United Spinal Updates

United Spinal Joins Forces to Create the Spasticity Alliance

United Spinal Association is joining with National Stroke Association and three other advocacy groups to raise awareness about spasticity and help people living with spasticity to resume normal daily activities.

Symptoms of spasticity include stiff, rigid muscles, involuntary contractions or muscle spasms, which may make it more difficult for a person to move or perform certain activities.

Those symptoms are what people with affected by stroke, traumatic brain injury, cerebral palsy, spinal cord injury and multiple sclerosis — experience.

The Spasticity Alliance will include the Brain Injury Association of America, Multiple Sclerosis Association of America and United Cerebral Palsy in addition to National Stroke Association and United Spinal Association.

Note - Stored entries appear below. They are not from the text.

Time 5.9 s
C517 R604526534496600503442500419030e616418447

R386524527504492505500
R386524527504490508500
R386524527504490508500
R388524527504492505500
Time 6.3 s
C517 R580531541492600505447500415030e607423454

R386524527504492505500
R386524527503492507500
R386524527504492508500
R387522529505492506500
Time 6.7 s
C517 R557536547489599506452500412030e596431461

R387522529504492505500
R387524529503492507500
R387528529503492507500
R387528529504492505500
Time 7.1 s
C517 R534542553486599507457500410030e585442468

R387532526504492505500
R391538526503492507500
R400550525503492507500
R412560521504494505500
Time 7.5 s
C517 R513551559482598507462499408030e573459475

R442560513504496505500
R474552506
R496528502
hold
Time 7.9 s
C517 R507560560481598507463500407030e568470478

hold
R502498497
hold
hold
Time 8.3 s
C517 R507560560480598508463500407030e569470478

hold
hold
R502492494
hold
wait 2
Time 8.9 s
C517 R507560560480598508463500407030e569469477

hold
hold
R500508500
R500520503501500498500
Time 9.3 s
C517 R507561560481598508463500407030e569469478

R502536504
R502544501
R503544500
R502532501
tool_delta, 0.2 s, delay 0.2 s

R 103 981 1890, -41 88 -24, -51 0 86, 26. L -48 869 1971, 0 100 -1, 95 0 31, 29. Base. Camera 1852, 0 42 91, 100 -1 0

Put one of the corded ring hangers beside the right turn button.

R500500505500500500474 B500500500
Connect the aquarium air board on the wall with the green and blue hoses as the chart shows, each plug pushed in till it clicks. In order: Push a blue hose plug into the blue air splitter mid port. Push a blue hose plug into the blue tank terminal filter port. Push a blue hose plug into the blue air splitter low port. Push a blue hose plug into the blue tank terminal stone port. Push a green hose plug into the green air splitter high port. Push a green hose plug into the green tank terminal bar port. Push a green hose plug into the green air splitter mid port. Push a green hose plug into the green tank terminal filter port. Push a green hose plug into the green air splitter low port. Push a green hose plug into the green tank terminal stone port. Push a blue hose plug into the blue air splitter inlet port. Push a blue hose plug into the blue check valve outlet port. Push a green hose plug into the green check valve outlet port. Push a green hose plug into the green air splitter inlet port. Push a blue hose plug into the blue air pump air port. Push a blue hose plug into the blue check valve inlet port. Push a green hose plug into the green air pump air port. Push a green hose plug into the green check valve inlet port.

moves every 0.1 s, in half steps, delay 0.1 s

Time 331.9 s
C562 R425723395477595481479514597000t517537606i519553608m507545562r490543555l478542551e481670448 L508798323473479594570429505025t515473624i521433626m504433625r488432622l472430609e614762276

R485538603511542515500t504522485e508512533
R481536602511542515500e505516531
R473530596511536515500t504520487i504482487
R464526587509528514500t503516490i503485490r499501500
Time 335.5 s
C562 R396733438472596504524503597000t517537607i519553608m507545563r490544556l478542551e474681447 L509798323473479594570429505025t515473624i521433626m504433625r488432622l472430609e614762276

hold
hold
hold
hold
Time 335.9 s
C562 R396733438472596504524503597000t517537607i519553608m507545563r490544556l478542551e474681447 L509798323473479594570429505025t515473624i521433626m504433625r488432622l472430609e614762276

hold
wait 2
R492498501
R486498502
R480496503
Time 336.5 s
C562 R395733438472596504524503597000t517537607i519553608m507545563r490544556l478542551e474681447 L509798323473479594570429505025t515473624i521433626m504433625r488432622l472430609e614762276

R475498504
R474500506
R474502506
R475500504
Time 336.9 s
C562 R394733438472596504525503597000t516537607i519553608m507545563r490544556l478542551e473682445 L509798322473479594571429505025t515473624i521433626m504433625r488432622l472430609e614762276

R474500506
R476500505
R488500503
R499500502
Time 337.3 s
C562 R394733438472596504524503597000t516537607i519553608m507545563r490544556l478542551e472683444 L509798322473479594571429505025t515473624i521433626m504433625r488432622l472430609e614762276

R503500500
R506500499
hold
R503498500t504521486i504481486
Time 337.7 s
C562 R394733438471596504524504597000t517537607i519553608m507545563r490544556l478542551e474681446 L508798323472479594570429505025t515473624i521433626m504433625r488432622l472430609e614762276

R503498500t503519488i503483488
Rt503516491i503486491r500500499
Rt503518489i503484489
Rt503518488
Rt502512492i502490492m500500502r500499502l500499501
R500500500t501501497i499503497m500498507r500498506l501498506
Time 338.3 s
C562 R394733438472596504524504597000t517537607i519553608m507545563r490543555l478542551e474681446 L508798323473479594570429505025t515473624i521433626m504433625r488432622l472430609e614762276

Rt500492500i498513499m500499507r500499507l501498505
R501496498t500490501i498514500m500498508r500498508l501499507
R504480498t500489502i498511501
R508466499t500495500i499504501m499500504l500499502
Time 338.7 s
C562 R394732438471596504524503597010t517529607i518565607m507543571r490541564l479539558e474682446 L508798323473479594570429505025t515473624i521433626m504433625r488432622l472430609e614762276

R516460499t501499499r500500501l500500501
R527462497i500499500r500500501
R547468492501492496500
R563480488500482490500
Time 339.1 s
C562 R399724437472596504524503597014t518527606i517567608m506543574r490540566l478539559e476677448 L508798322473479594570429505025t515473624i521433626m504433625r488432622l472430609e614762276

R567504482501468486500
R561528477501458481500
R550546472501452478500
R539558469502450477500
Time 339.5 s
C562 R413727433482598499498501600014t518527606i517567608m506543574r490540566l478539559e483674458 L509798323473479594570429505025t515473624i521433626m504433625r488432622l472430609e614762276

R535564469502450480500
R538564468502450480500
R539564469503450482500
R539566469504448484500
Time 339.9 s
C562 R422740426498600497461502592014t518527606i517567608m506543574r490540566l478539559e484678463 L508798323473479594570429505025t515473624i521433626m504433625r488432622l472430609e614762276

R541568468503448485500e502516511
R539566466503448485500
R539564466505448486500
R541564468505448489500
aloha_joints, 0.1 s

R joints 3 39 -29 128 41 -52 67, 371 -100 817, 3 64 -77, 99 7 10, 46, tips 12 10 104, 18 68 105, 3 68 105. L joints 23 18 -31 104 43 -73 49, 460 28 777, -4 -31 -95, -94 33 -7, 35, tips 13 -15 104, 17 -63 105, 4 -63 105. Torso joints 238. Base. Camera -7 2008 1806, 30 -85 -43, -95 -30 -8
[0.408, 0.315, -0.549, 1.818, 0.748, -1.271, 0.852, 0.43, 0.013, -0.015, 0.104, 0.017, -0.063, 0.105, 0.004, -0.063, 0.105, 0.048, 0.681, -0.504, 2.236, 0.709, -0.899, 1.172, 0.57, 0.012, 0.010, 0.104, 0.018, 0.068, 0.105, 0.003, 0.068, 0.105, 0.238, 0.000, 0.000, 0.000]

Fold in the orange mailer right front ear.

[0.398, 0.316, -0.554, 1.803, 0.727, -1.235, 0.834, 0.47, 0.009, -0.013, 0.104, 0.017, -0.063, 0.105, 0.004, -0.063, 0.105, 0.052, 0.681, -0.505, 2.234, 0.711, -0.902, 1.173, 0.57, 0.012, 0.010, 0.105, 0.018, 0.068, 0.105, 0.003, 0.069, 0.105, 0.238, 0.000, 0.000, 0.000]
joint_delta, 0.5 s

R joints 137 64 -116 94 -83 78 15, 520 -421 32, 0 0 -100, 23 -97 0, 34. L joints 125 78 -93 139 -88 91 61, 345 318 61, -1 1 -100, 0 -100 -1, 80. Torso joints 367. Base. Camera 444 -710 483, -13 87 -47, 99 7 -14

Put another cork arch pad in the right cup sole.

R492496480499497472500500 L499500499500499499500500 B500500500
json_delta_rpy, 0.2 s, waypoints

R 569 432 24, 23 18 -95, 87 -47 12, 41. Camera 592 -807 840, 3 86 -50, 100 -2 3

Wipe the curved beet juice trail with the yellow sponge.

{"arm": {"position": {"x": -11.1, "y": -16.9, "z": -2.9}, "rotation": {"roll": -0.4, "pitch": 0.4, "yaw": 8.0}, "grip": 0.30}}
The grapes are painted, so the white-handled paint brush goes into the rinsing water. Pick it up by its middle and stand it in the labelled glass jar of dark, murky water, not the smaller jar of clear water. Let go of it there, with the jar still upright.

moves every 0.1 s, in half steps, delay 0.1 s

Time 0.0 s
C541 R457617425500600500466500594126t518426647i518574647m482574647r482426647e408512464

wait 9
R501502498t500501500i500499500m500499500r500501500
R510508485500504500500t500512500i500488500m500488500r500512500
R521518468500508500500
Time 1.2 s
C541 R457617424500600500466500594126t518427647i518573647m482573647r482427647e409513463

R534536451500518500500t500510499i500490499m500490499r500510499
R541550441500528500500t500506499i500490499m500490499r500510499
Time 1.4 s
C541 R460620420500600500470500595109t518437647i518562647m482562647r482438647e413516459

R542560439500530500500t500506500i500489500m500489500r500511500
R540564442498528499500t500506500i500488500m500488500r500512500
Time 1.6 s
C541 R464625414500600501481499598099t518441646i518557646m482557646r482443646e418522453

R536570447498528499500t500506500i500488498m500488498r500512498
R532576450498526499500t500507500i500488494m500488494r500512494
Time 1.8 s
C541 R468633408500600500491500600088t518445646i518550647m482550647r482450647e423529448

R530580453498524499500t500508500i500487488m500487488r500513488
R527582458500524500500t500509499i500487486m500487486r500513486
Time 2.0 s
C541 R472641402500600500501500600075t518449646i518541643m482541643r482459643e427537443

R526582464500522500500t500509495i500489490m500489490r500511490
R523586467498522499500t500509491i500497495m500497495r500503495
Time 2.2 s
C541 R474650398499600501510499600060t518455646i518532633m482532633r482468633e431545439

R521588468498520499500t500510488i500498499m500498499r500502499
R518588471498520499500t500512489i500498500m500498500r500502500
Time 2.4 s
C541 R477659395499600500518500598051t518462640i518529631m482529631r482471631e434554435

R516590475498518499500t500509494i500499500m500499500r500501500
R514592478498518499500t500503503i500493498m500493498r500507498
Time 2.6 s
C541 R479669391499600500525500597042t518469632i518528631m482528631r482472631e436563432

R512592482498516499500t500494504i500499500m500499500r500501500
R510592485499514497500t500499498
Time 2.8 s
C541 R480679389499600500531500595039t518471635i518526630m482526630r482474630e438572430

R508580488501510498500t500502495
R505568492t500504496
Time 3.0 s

“With the founding of the Alliance, there’s help in sight for those people living with the debilitating effects of spasticity,” said James Weisman, United Spinal’s president and CEO.

A website dedicated to the cause of easing spasticity’s muscle spasms and other symptoms, www.spasticityalliance.org, has launched in time for Spasticity Awareness Week, June 13-19.

The Spasticity Alliance will reach people living with spasticity and their caregivers through its web site that features a variety of educational resources, multimedia tools and personal stories—all geared toward people with specific conditions.

The Spasticity Alliance web site aims to:

• Increase awareness of spasticity
• Address the onset of spasticity and its symptoms
• Offer management options which can include a combination of medications and therapies
• Empower people living with spasticity and caregivers to discuss their symptoms with their healthcare professionals
• Provide a clearinghouse of best-of-class education tools and resources
• Act as the go-to source for spasticity-related conditions
• Build a strong alliance of advocacy organizations to create a united voice for spasticity messaging, tools and resources.